By Connor J. Wangler
As in many countries where Islamic Sharia Law reigns supreme, the rights of women are often starkly different compared to those typified within Western culture. Iran is perhaps one of the most oppressive governments when it comes to women’s and girls’ rights as it is one of the most adherent law systems when it comes to Islamic law.
One area that seems to be a beacon of hope for women in the Islamic Republic, however, is in women’s education. According to Nayereh Tohidi, more than half of the university students in Iran are female, making up at least 70% of those studying engineering and science. Some fundamental conservatives in Iran argue that this will lead to a disparity in education and economic imbalances between men and women.
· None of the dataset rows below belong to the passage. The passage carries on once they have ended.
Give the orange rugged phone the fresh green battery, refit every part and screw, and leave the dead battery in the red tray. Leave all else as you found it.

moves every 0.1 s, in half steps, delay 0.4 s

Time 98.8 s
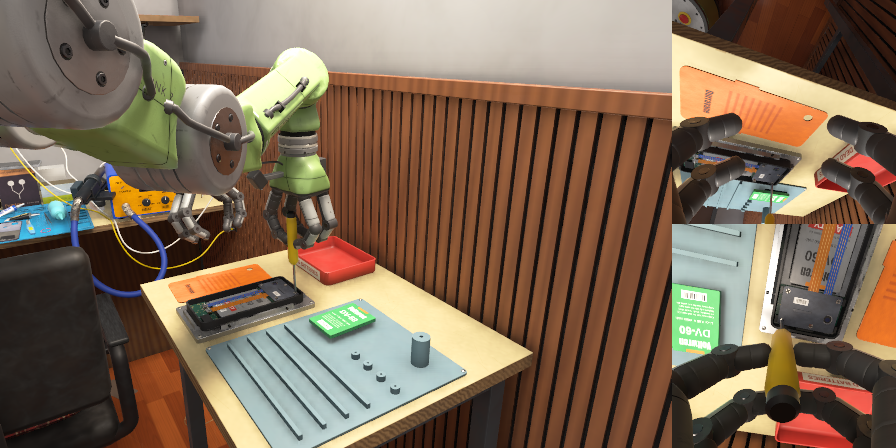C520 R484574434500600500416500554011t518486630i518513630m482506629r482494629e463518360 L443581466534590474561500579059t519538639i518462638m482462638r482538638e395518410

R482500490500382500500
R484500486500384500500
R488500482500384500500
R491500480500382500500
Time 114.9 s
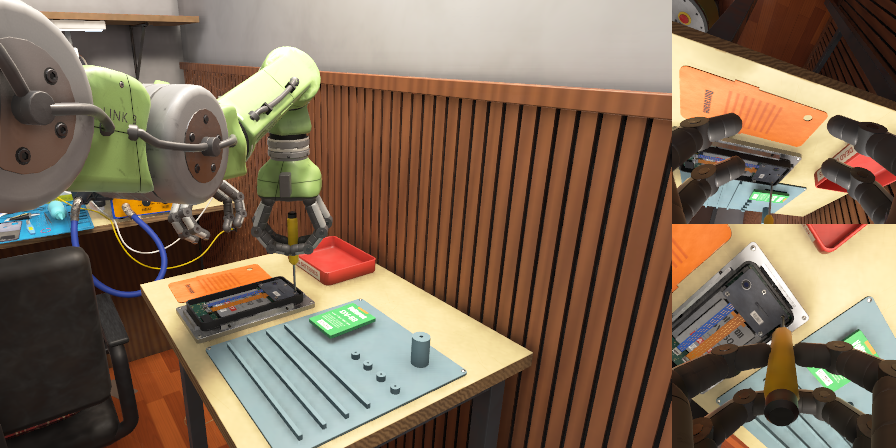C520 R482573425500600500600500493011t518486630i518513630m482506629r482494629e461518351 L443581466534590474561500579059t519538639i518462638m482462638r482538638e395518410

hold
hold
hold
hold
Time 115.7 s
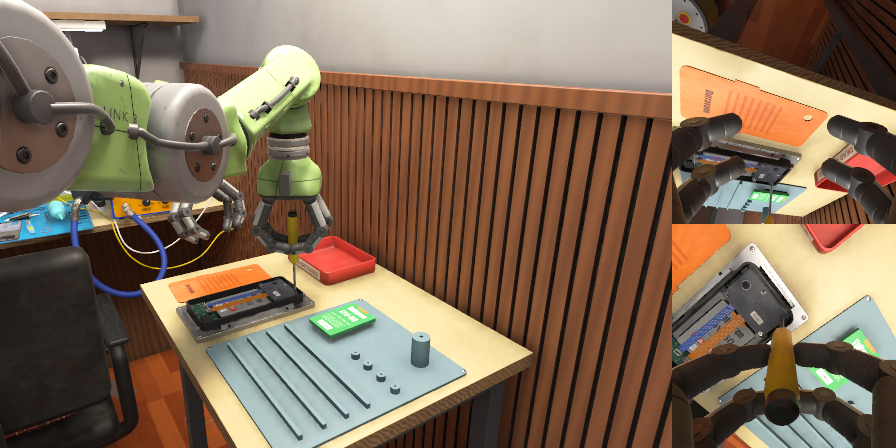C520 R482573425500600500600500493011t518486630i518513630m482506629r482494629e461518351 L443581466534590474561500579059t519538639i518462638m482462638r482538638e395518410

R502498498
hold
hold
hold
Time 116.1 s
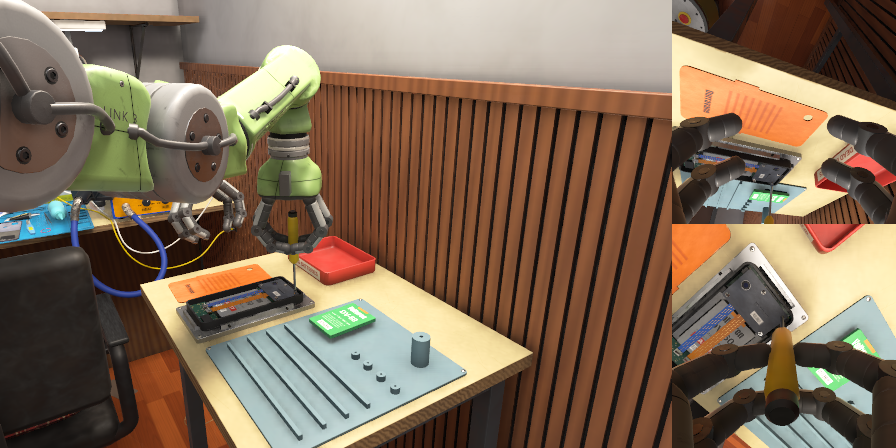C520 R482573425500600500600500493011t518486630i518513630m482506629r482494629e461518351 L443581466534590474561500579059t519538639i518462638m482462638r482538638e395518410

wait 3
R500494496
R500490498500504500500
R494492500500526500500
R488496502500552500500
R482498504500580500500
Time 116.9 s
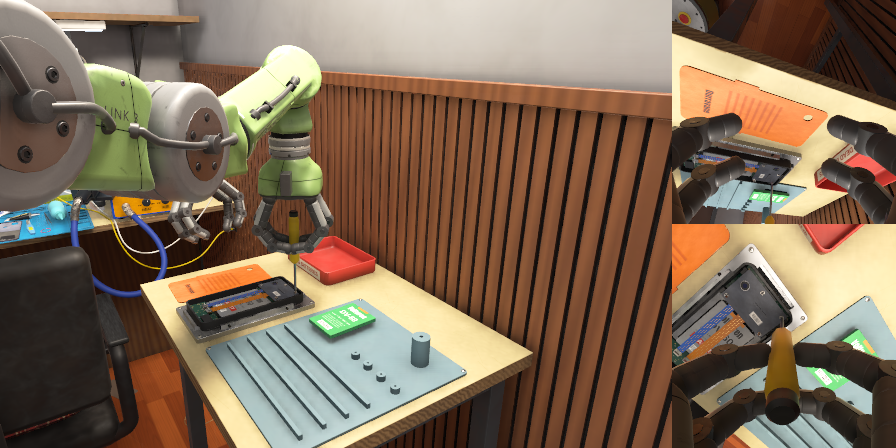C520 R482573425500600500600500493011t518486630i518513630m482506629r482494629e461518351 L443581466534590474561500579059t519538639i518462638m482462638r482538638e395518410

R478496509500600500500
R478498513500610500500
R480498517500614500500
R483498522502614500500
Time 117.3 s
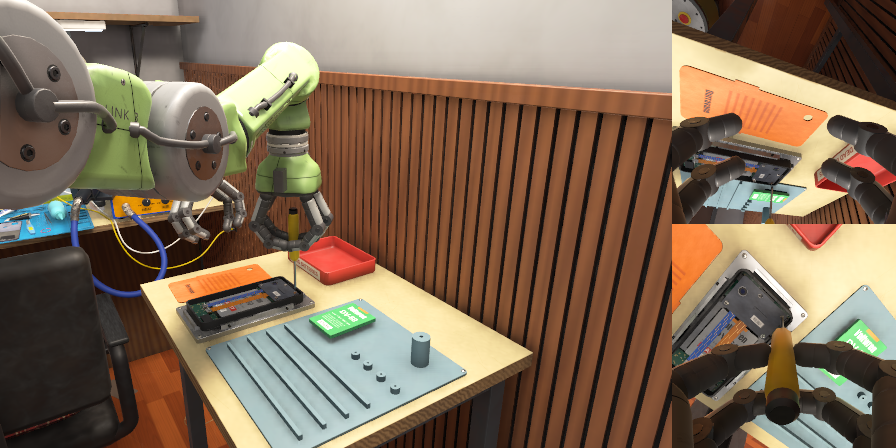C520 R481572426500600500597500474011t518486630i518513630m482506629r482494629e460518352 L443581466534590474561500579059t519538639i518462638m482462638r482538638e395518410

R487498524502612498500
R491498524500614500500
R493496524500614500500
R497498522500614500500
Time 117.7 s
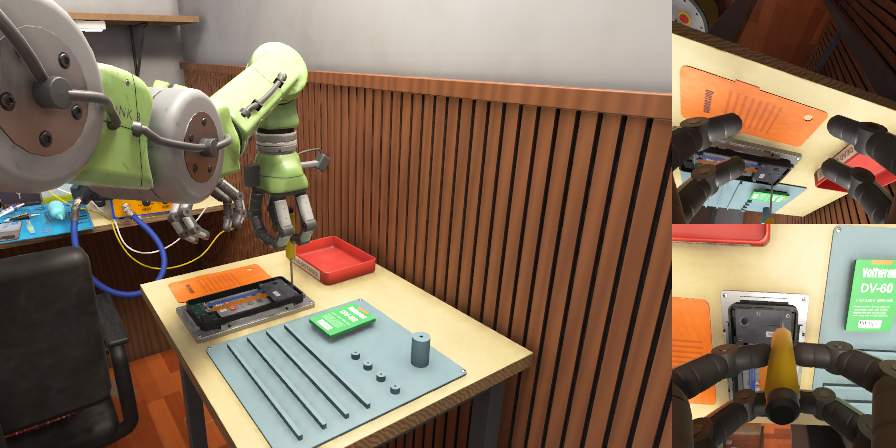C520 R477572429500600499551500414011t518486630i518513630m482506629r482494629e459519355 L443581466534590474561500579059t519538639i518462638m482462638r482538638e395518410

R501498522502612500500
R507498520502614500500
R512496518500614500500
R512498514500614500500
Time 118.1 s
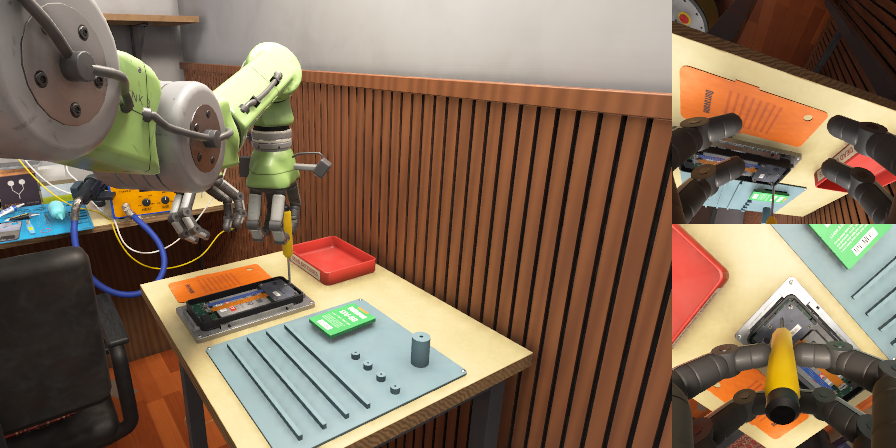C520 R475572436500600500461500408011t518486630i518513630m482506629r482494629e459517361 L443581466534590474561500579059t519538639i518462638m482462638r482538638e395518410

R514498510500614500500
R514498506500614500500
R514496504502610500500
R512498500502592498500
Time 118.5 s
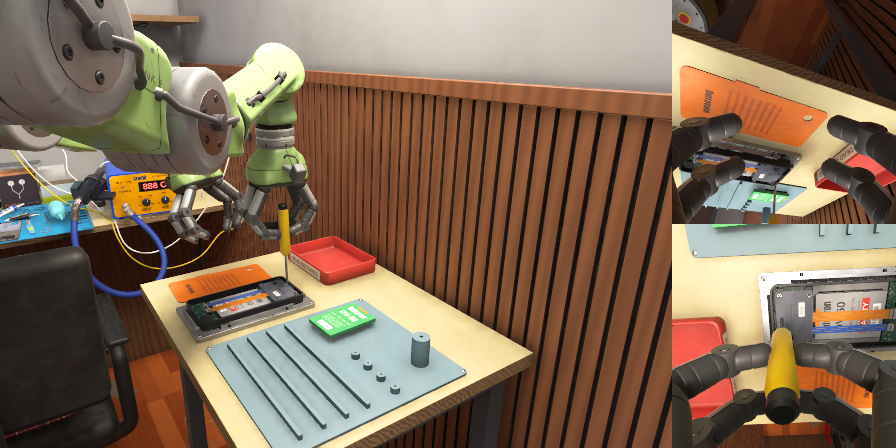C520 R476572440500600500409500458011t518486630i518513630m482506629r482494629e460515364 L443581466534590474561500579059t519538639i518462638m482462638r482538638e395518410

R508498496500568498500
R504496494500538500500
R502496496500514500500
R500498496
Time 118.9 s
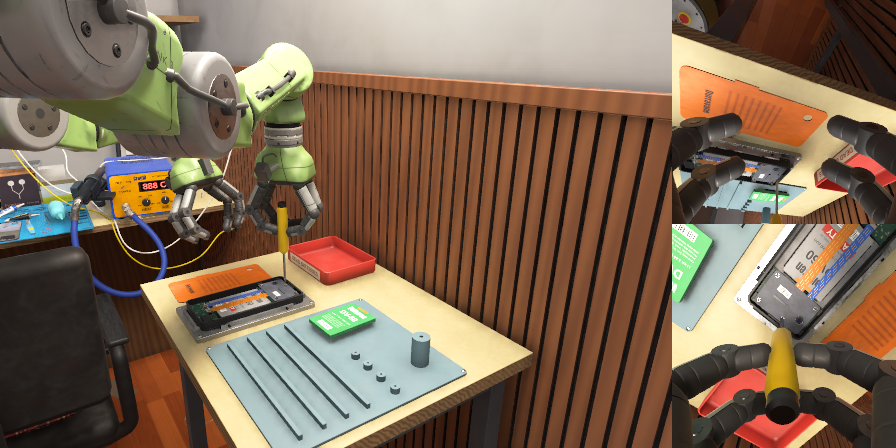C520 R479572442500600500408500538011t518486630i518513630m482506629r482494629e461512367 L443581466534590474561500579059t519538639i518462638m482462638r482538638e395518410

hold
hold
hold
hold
This view hasn’t stopped several universities from encouraging the education of women by creating Women’s Studies programs that go up to the Masters Degree level.
Here is an interesting piece by FreeMiddleEast regarding what they call Iran’s “Gender Apartheid.”
Despite this prospect of advancement in education, women still suffer greatly in their inequality with men when it comes it several areas. One of these areas is female participation in sports. The “Bad Hijab” law, outlawing the exposure of any part of the body other than hands and face, has made it very difficult for Iranian women to participate in the full range of sports. This often leads Iran’s international representation in sporting events, such as the Olympics, to be dominated by men.
Even the fight for women’s rights is vilified by conservatives within the country as anti-Islamic and, therefore, morally reprehensible. The “One Million Signatures” campaign is an effort to end discrimination of women in Iranian laws by collecting one million petition signatures. One such law the campaign focuses on is one that gives greater value to male legal testimony over the testimonies of females. The female leaders of this campaign, unfortunately, have been attacked and, often, arrested. Several leaders of the campaign were arrested for allegedly contributing to banned websites.